Summary Tendons connect and transfer the force between the muscles and the bone. Their development, growth, and maturation must take place in coordination with that of their neighboring tissues. In adults, tendons are highly prone to injury and have slow and limited healing potential. By gaining a better understanding of the mechanisms regulating tendon biology we will be able to improve the design of regenerative based therapies for tendon injury and disease. Postnatal tendon cell growth and maturation is currently a poorly understood process. Many studies have focused on the changes occurring in the extracellular matrix as the collagen fibrils grow in size. However, few studies have examined the molecular changes taking place in the tendon cells at postnatal stages on a genome-wide level. In this collaborative proposal, we will apply unique and novel techniques to isolate tendon-specific cell populations and elucidate the gene networks and regulatory regions associated with a specific postnatal developmental transition. This transition was identified through our unpublished studies on cell turnover rates during postnatal and adult periods. We found that there is a specific stage at which the cells shift from high to low cycling rates that resemble the adult state of low turnover. At similar stages, we also observe distinct changes in gene expression levels. Interestingly, this transition stage correlates with alterations in regenerative potential reported in previous studies. Based on this, we will perform RNA-seq of postnatal stage tendon cells to identify transcripts that are differentially regulated between active and low cycling states. Candidates will be validated through gene expression analysis in mouse tendon tissues. Second, we will use ATAC-seq to identify genome-wide changes in regulatory control during high and low cell turnover periods. Regulatory regions will be tested using the zebrafish to identify enhancers with activity in tendon tissues. Together, these aims will reveal the gene expression and regulatory landscape changes that occur as the tendon cells transition from high to low cycling periods during tendon cell growth and maturation. These discoveries will enhance our understanding of tendon regulation on a molecular level and would provide new candidate pathways to test in the context of tendon cell growth, maturation and injury repair.

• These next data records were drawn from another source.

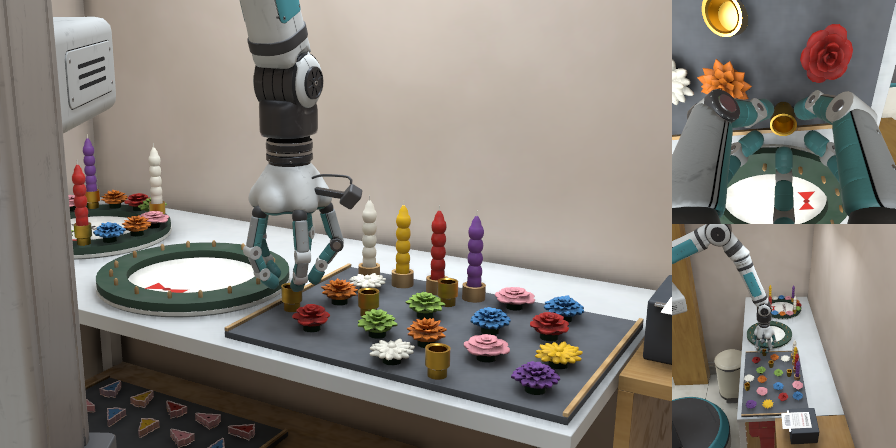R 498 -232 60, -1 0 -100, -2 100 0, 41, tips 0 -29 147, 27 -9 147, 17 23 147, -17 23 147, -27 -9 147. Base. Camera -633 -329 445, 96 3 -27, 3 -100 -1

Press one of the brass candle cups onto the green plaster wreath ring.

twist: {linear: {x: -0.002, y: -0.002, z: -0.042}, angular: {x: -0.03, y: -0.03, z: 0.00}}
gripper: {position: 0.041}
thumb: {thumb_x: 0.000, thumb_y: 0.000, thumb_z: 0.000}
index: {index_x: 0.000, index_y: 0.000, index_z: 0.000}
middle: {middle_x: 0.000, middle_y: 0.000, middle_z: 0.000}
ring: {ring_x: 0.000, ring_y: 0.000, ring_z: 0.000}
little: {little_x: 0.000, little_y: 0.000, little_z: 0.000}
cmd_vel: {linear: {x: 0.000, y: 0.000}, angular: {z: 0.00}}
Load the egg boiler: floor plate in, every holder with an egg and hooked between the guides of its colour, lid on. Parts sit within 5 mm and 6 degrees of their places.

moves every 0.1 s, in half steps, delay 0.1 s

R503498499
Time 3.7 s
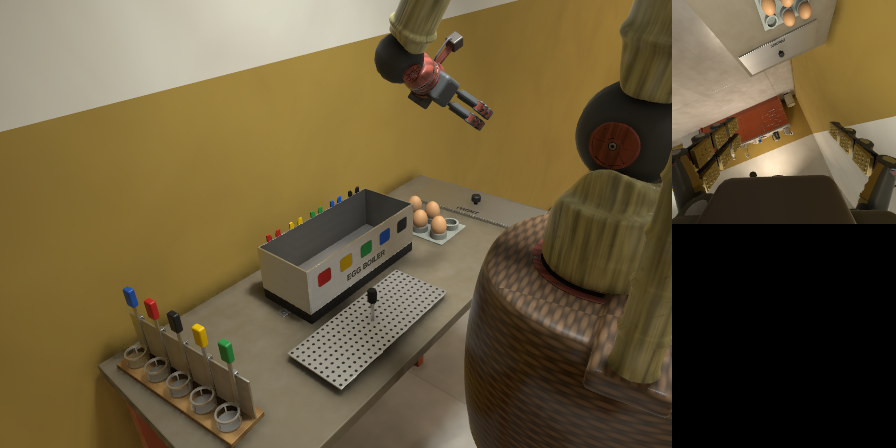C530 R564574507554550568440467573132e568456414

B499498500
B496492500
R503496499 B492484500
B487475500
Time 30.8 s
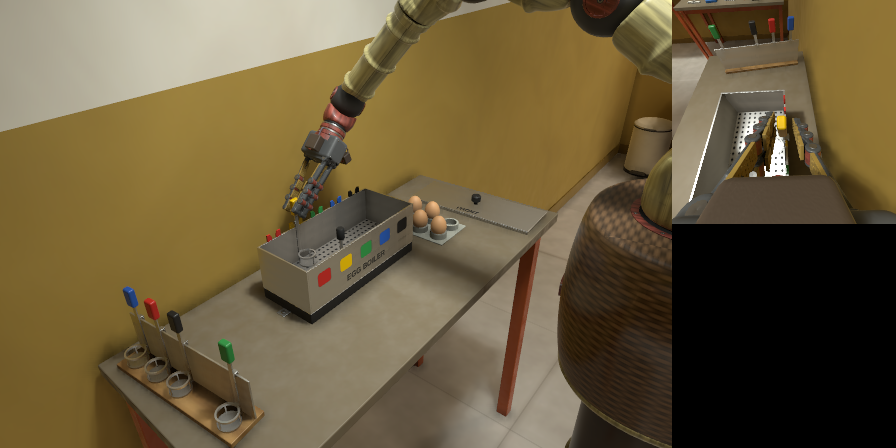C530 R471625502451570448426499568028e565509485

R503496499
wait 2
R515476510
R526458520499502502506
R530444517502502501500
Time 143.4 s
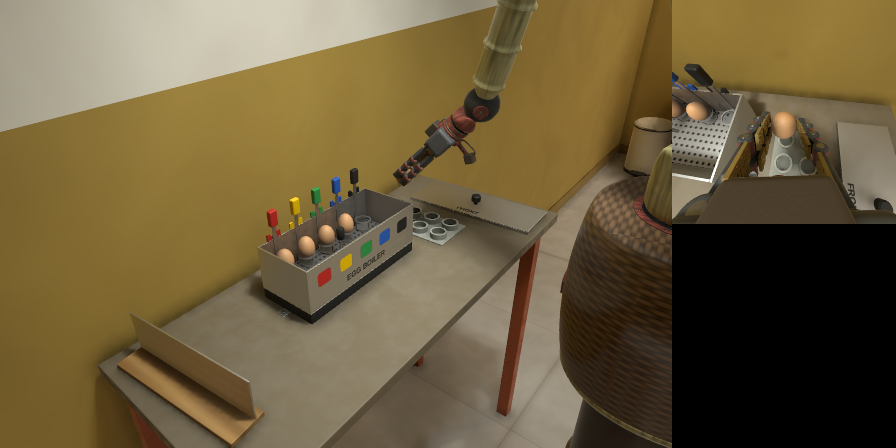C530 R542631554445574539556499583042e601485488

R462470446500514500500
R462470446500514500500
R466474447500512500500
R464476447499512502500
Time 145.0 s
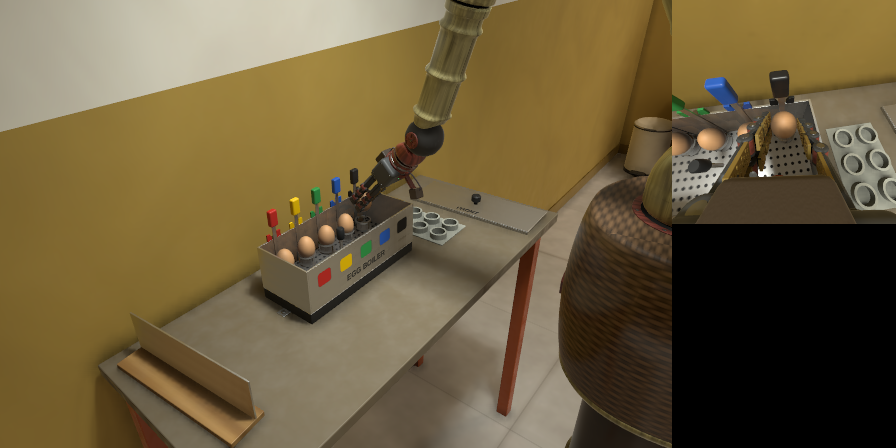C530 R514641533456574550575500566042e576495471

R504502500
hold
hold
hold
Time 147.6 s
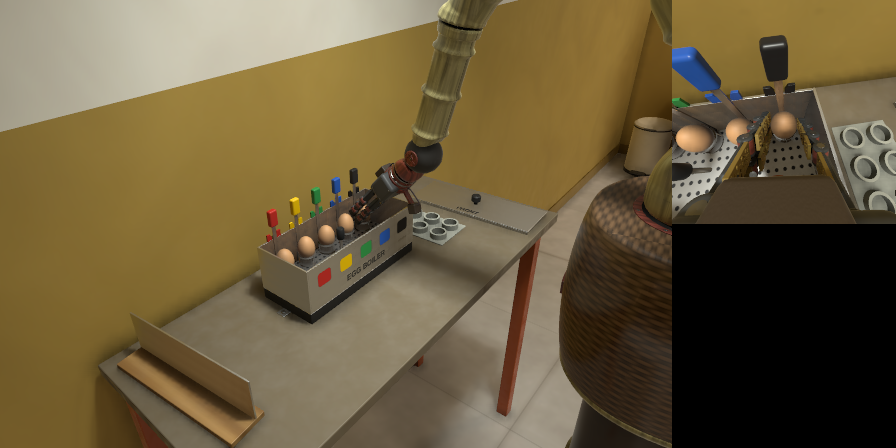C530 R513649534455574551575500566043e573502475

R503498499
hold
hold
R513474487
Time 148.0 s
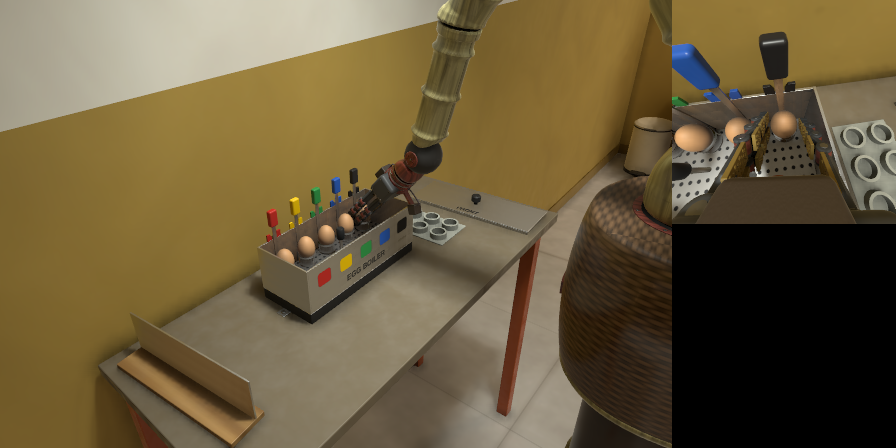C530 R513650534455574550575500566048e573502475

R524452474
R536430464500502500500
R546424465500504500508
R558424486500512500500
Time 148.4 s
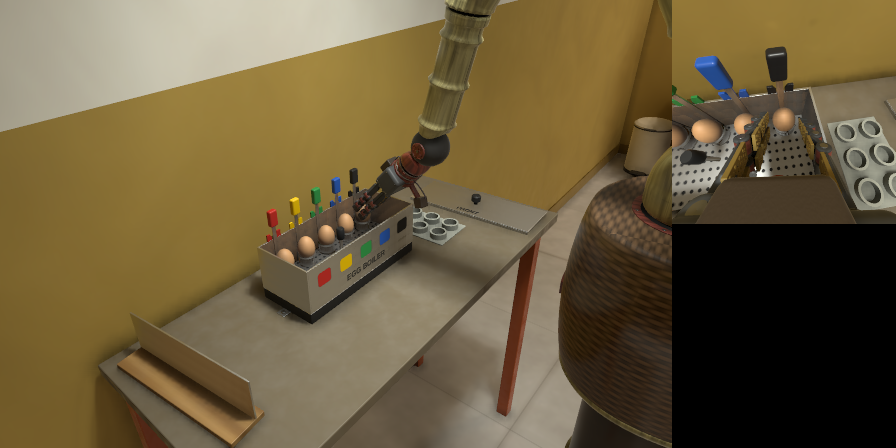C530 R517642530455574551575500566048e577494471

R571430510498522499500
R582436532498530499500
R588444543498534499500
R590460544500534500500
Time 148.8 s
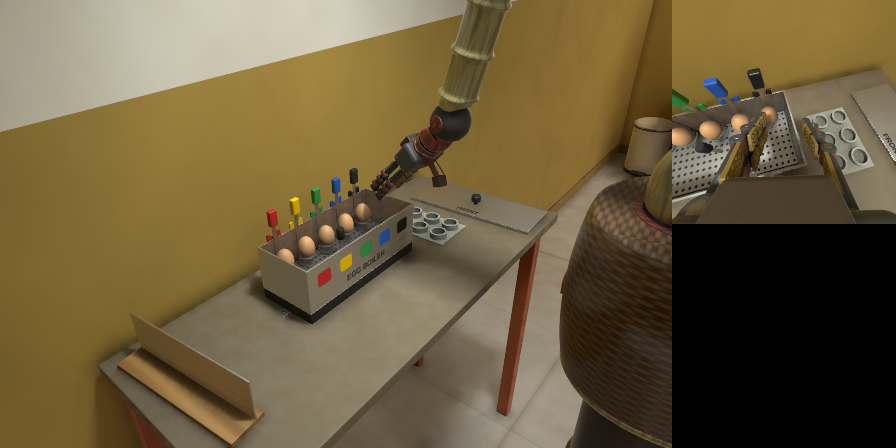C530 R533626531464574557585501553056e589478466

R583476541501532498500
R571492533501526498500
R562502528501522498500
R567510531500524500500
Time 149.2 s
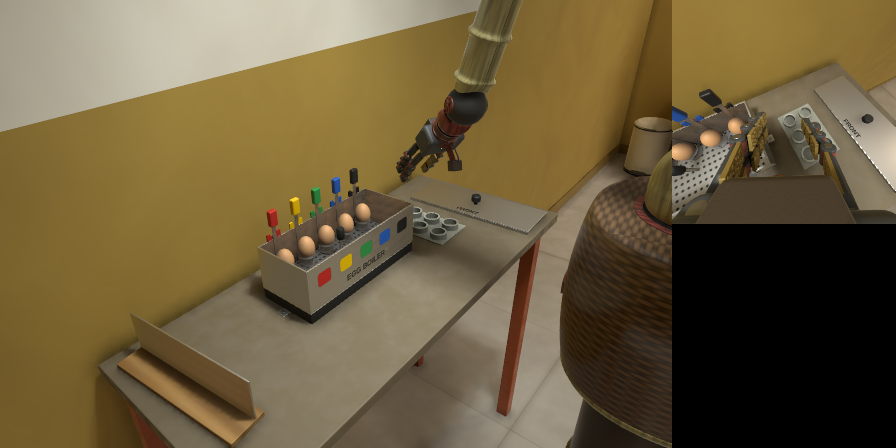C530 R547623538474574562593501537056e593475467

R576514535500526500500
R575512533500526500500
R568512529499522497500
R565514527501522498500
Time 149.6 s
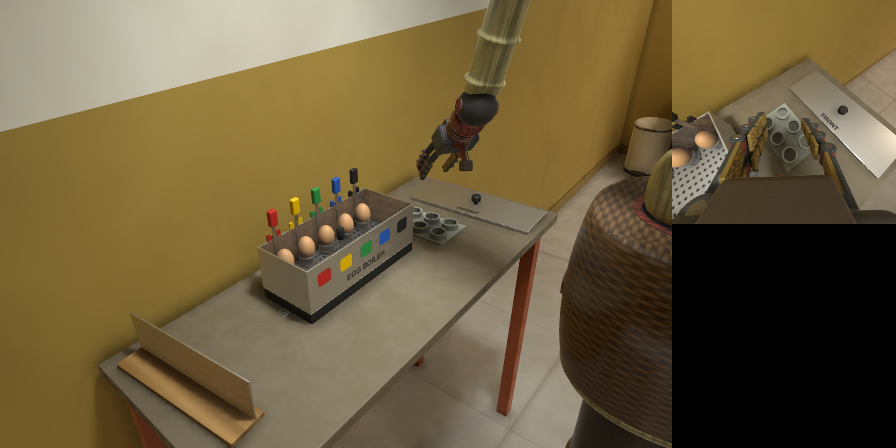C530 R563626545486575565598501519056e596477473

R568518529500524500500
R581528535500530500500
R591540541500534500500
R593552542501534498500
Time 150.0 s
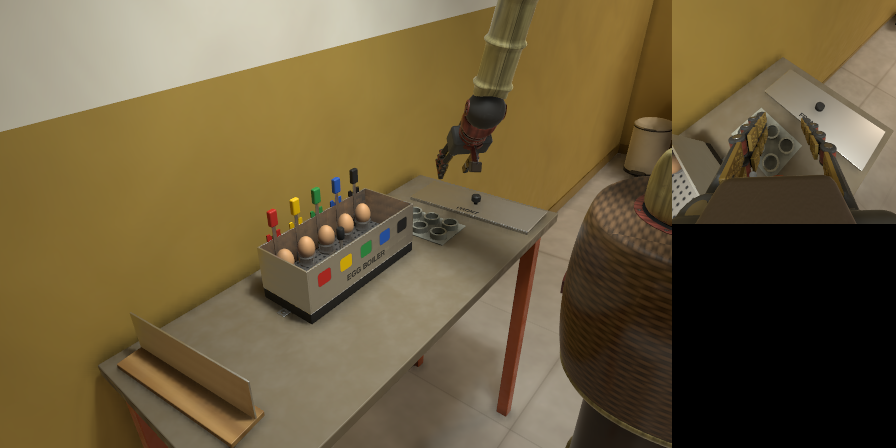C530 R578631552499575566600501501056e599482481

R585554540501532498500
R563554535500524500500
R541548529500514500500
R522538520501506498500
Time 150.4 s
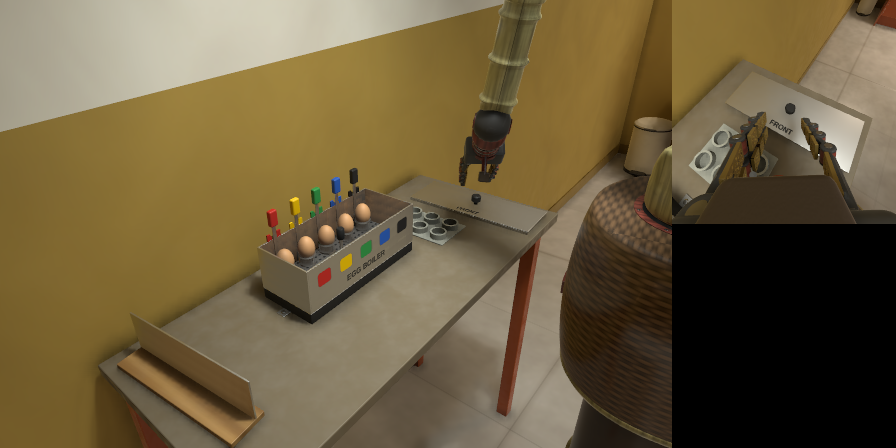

总结 肌腱连接并传递肌肉和骨骼之间的力。他们的 发展、成长和成熟必须与他们的发展、成长和成熟协调进行 邻近组织在成年人中，肌腱非常容易受伤，并且具有缓慢和有限的功能。 治愈潜力通过更好地了解调节肌腱的机制， 生物学，我们将能够改善肌腱损伤再生治疗的设计 和疾病出生后肌腱细胞的生长和成熟目前知之甚少， 过程许多研究都集中在细胞外基质中发生的变化， 胶原原纤维的尺寸增大。然而，很少有研究检查了分子变化， 在基因组水平上，在出生后的肌腱细胞中。在这次合作中 我们将应用独特的新技术分离肌腱特异性细胞群 并阐明与特定的产后疾病相关的基因网络和调控区域， 发展转型。这种转变是通过我们未发表的细胞研究确定的。 出生后和成年期的更替率。我们发现，有一个特定的阶段， 其中细胞从高循环速率转变为低循环速率，类似于低更新的成年状态。 在类似的阶段，我们也观察到基因表达水平的明显变化。有趣的是， 过渡阶段与先前研究中报道的再生潜力的改变相关。 在此基础上，我们将对出生后阶段的肌腱细胞进行RNA-seq，以鉴定转录本 其在活动和低循环状态之间被差分调节。候选人将被 通过小鼠肌腱组织中的基因表达分析验证。第二，我们将使用 ATAC-seq用于鉴定高细胞和低细胞期间调控控制的全基因组变化 周转期。将使用斑马鱼测试调节区域，以鉴定增强子， 肌腱组织中的活性。总之，这些目标将揭示基因表达和调控 当腱细胞从高循环期过渡到低循环期时， 在肌腱细胞生长和成熟的过程中。这些发现将增强我们对 肌腱调节的分子水平，并将提供新的候选途径，以测试在 肌腱细胞生长、成熟和损伤修复的背景。